Last year, KMG acquired Bayer’s European TiO2 assets. “We saw the opportunity to not only buy capacity but to buy market share,” says Woodward, commenting on the acquisition as well as MIC’s acquisition of Rhône-Poulenc’s TiO2 operation in France and Tibras in Brazil.

Industry resources have been directed predominately toward consolidation, not new capacity, says Gary L. Cianfichi, MIC’s director of sales in Europe. He estimated that about 7% of TiO2 industry capacity, or 298,000 metric tons (MT), have changed ownership as a result of consolidations in 1998. Before the Huntsman buy, two producers — Bayer and Rhône-Poulenc — left the industry. This year with the Huntsman purchase, about 540,000 MT of TiO2, or 13% of the global market, have changed hands so far.

DuPont, MIC, Tioxide and NL Industries together have a 64% share of the TiO2 market. Adding KMG and Kemira to this group results in the top six TiO2 producers holding a 79% share of the world market, says Frank Mitsch, director of Deutsche Bank Securities, New York (see Table 1). He adds that if DuPont had been allowed to acquire Tioxide, DuPont would have owned one-third of the world market and TiO2 would have been 10% of DuPont’s business.
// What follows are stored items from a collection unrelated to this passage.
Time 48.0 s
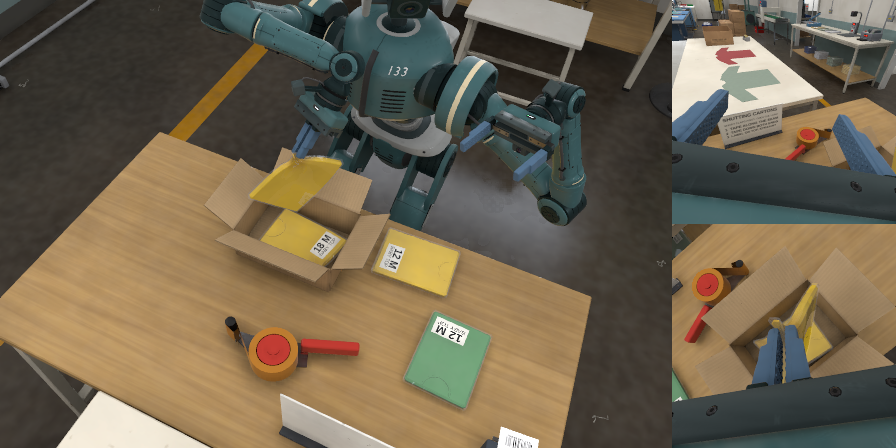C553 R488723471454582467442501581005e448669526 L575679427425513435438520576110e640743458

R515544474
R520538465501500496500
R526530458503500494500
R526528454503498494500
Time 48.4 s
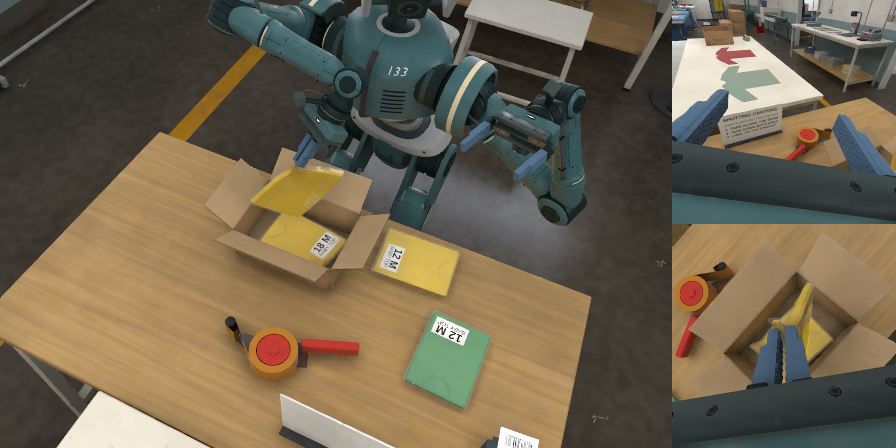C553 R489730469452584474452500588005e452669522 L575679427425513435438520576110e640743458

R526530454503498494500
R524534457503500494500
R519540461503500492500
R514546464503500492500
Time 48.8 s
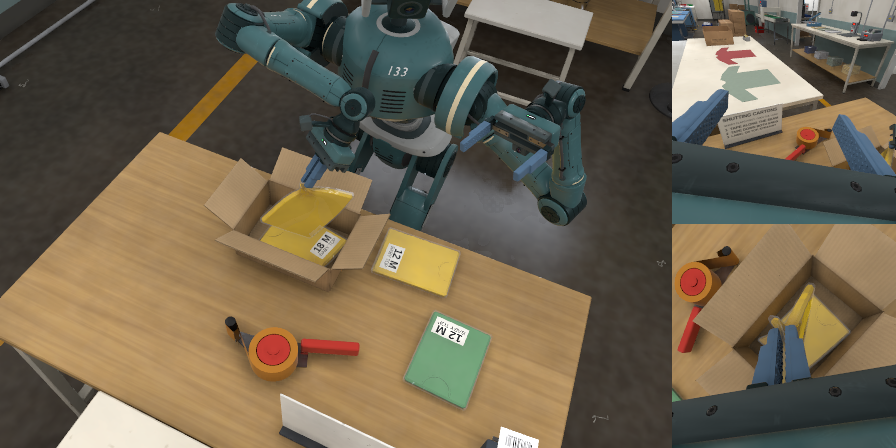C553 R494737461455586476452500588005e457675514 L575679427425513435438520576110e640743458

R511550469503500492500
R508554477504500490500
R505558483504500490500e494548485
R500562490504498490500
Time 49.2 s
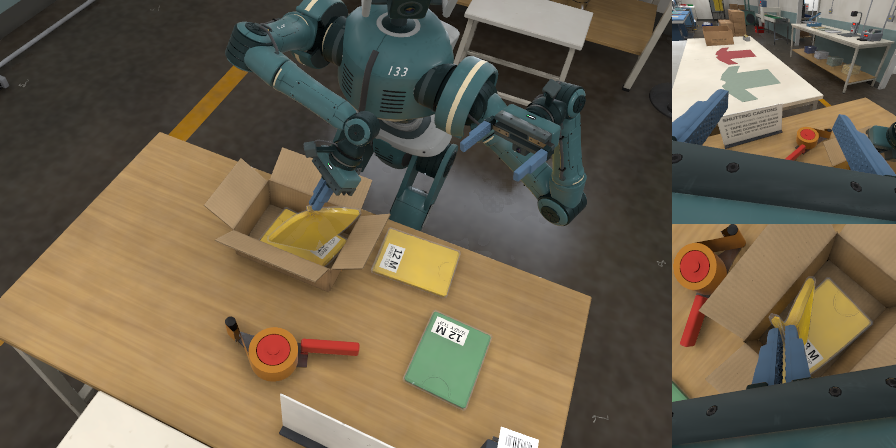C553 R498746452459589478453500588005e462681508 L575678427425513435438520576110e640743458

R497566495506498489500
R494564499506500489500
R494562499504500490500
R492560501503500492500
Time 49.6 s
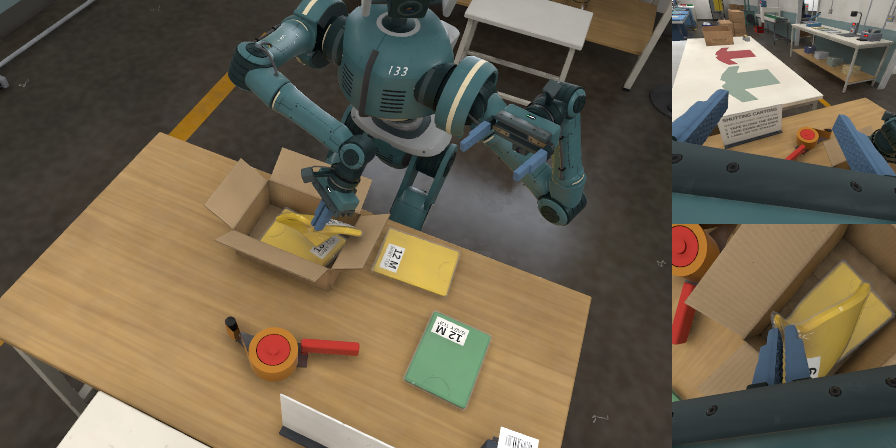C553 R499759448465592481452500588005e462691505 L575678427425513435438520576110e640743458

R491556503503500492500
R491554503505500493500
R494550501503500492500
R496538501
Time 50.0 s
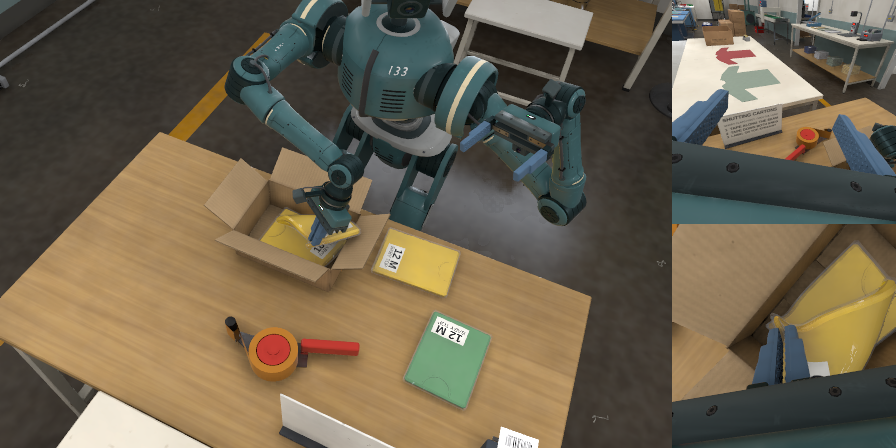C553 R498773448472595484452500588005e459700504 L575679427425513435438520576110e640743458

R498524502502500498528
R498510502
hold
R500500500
Mitsch, who likes to call the TiO2 market an oligopoly, says one result of the consolidation trend is that the smaller TiO2 producers (from the eighth largest down) have less ability to disrupt the world market. He says in 1989 these producers commanded some 27% of the world market and could more easily make an impact on pricing and competition than they could today with a 17% market share.

Citing statistics from the U.S. Commerce Department, IBMA and Deutsche Bank, Mitsch says current TiO2 inventories “are well in check but have required progressive moves by the leading producers.”

Producers say, as they have for the last two years, that they cannot afford to make any greenfield expansions in the near future. “Therefore, the stage is set for increasing capacity utilization rates over the next couple of years,” says Mitsch. Prices, he adds, will be flat for 1999, “which is significantly above the 1998 average.”

Cianfichi says the economic outlook for the TiO2 industry is “reasonably positive with some uncertainty.” He says 1998 demand was up modestly with little capacity growth and some capacity closed (see Table 2). He says producer inventories are at normal or very low levels and consumer inventories appear normal.

On pricing, several conference attendees said the Huntsman/ICI deal would be disruptive. IBMA’s Fisher, however, disagreed. “Huntsman paid a lot of money for Tioxide and it needs to have good returns to justify it and that means good pricing,” says Fisher. “Huntsman is going to be competitive but not disruptive.”

Mitsch says current TiO2 pricing is still below the 1989 to 1990 levels, as well as the levels reached in 1995 to 1996. “With reinvestment levels still significantly above current pricing, we ought to maintain decent levels of profitability for the foreseeable future, barring recessions or predatory pricing by an erstwhile supplier,” he adds.

“Since bottoming in early 1997, titanium dioxide has been one of the few, if only, chemical products to show meaningful increase in price,” says Mitsch. “However, some industry prognosticators have been waiting since Spring of 1998 for titanium dioxide prices to crack. The most recent price increase in North America was widely expected to fail, but did not. Our expectation is for flat pricing in 1999, which is significantly above the 1998 average.”

For the future, producers at the conference said the TiO2 industry, like the paint industry, will continue to consolidate. “The opportunity is out there for us to acquire additional capacity and that is going to be a viable strategy for us and our competitors” over the next several years, says Woodward.

He says the pricing environment will remain difficult with only “tactful” capacity additions. Customers, he adds, will continue to demand product improvements. To be successful in such a marketplace, he says, producers will need to control costs and improve productivity, a philosophy he summed up with his last presentation slide, which read, “He with the lowest cost wins.”